Uhura beams down with Chapel and a female security force. When the native women try to force them to leave, they stun them with their phasers. When Uhura threatens to destroy their temple, the Taurean women explain how they came to be in their current situation; when their people settled on the planet, the planet weakened them, and the women could only survive by draining the men's remaining energy, causing their deaths. The women are now immortal and unaging, but cannot reproduce, and every 27 years must lure males and drain their life forces to stay alive. At Uhura's urging, the Taurean women help them locate the male landing party, who are drowning in the urn due to a rainstorm. The female landing party frees them using their phasers.
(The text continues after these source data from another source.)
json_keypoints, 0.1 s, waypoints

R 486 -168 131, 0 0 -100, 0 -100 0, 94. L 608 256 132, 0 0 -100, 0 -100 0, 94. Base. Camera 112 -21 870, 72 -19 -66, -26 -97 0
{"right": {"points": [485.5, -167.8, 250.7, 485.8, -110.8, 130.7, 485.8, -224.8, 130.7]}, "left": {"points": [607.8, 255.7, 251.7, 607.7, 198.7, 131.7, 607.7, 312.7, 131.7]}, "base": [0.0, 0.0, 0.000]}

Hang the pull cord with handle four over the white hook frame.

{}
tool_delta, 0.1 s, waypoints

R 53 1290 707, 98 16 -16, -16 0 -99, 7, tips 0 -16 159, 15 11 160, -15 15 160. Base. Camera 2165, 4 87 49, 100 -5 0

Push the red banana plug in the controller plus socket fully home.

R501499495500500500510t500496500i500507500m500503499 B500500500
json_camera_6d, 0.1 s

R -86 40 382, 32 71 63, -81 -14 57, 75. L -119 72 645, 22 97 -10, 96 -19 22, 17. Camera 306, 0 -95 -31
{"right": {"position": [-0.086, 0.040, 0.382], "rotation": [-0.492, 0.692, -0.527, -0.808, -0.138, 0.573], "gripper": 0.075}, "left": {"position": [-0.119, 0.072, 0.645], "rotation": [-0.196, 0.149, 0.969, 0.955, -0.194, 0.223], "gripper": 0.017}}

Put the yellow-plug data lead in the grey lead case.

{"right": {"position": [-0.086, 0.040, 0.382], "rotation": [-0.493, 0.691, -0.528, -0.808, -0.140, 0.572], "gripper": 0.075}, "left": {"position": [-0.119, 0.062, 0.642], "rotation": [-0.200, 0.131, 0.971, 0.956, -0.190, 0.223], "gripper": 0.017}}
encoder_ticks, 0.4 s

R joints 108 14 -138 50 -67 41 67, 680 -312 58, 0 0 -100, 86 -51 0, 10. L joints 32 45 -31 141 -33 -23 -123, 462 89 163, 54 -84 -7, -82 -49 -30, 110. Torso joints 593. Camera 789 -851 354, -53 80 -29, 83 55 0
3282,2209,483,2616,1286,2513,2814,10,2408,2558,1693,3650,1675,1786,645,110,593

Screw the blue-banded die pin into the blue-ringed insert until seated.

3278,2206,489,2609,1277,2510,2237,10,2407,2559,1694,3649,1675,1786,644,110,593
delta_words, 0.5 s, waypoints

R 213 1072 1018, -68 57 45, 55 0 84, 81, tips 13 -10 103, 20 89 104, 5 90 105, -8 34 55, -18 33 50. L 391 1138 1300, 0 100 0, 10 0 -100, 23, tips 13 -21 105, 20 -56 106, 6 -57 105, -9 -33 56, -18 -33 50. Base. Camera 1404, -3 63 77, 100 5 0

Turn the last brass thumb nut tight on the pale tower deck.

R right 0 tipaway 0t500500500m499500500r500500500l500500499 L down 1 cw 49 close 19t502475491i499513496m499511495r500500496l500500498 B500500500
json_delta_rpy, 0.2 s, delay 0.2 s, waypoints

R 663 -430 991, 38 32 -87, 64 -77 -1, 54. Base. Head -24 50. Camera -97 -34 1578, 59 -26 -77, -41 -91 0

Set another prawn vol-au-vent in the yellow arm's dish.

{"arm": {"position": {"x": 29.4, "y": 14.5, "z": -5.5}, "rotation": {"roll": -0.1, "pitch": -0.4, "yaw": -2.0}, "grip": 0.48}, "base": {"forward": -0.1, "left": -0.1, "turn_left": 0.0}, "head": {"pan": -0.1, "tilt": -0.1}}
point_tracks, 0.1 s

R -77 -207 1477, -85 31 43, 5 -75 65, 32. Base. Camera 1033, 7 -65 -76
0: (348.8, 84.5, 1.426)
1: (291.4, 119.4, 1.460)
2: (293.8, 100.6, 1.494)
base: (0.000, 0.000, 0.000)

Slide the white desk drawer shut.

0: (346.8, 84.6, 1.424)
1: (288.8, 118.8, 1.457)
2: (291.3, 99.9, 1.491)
The aging process is stopped with the removal of the headbands, but they cannot find a treatment to restore their original age. Spock comes up with the idea of using their original transporter patterns from when they first beamed down.

Uhura returns to the planet and witnesses the Taurean leader, Theela, destroying the device that had been luring starships, stating that Uhura should tell Kirk she kept her side of the bargain. Uhura informs them that a ship of women will return to bring them to a habitable world and that the women's bodies should return to normal in a few months. Theela is pleased, preferring a life fully lived to a static immortality.

== Production ==
In addition to her normal role as Nurse Chapel, Majel Barrett supplies the voice of Theela, the head of the Taurean women, Nichelle Nichols supplies the voice of security officer Lt. Davison in addition to that of Lt. Uhura, and James Doohan adds the voice of Lt. Carver to his usual role of Chief Engineer Scott. (Doohan also sings part of an old Welsh folk song, "Yr Hufen Melyn" ("The Yellow Cream") as the Enterprise is seen drifting by the planet, in a segment that lasts over half a minute.)

Co-producer Lou Scheimer recounted that during the table read for the episode, "Nichelle [Nichols] yelled happily, 'What you're kidding? I actually get to run the Enterprise? Really?' It broke the whole room up." This is one of three times a woman commands the Enterprise, the other two being in "The Cage" by Number One, and "Turnabout Intruder" by Dr. Janice Lester.

== Reception ==
Den of Geek listed "The Lorelei Signal" as one of the top 25 episodes from a grouping of TOS and TAS together. The Hollywood Reporter rated "The Lorelei Signal" the 91st best episode of all Star Trek episodes, prior to Star Trek: Discovery. SyFy noted this episode as having Uhura's third best scene in Star Trek. A Star Trek binge-watching guide by Den of Geek recommended this episode as part of the "foundations of Star Trek" group.

== See also ==

- "The Deadly Years" - a second season Star Trek: The Original Series episode where command personnel are subjected to rapid aging.
- "Unnatural Selection" - a second season Star Trek: The Next Generation episode where the transporter is used to reverse rapid aging.
- "Rascals" - a sixth season Star Trek: The Next Generation episode where Enterprise personnel must use the transporter to restore their physical parameters to normal.
- "Favorite Son" - a third season Star Trek: Voyager episode where Ensign Kim finds himself compelled to join an all-female alien society where, he discovers, they need to drain his life-energy to survive.
- "Bound" - a fourth season Star Trek: Enterprise episode where Enterprise command staff are compelled to do the bidding of Orion slave women they have brought on board.